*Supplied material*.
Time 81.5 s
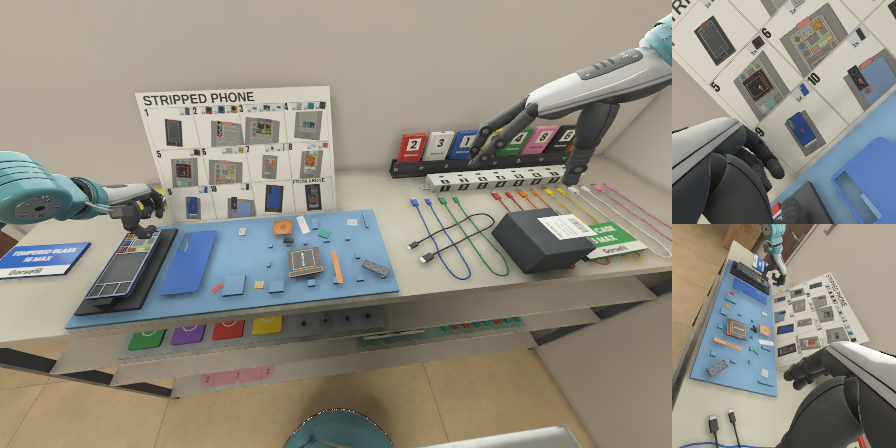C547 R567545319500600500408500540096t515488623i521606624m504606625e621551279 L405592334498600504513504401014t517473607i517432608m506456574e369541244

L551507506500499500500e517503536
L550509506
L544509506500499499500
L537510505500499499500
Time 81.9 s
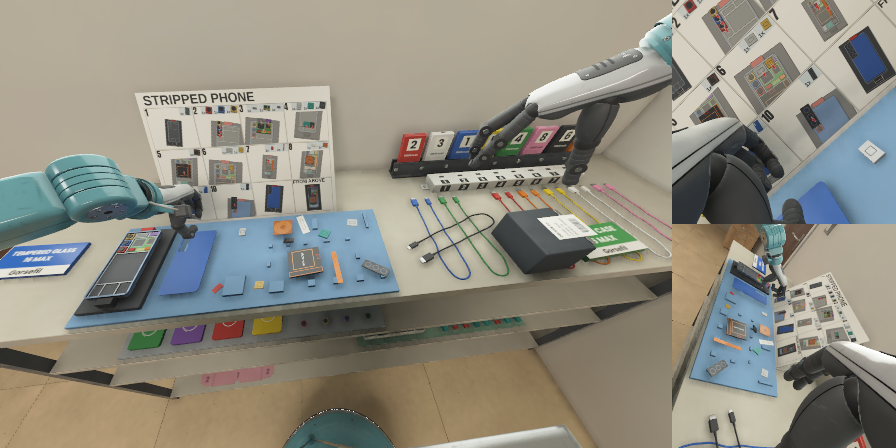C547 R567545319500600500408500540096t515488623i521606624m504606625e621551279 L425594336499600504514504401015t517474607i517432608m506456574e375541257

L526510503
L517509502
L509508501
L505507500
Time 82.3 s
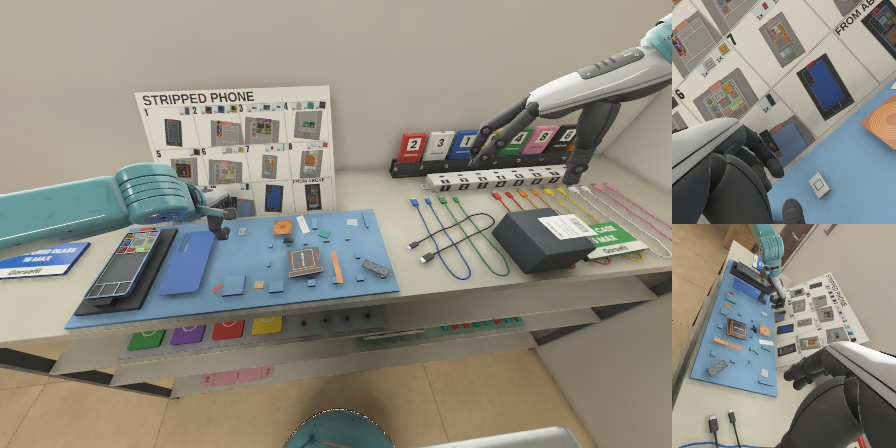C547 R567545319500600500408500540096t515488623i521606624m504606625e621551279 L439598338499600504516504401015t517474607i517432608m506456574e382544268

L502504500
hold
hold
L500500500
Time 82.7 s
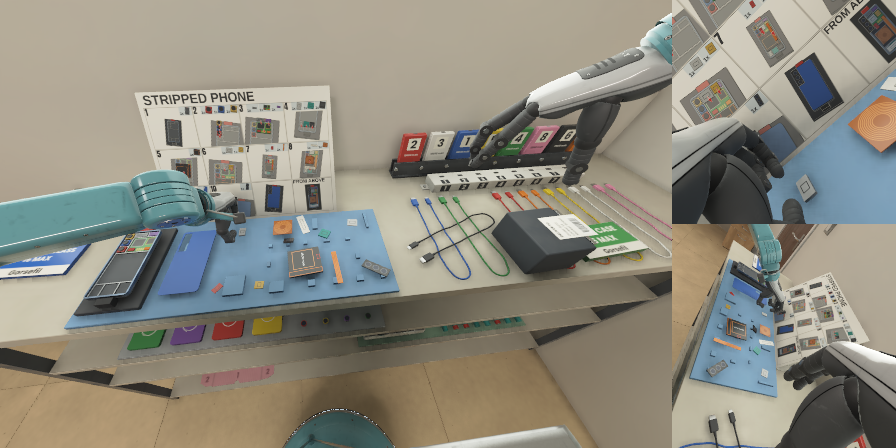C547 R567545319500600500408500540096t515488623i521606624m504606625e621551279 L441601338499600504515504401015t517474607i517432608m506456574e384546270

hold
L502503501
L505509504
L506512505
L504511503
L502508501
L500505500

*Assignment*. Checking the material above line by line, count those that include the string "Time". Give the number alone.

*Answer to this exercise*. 4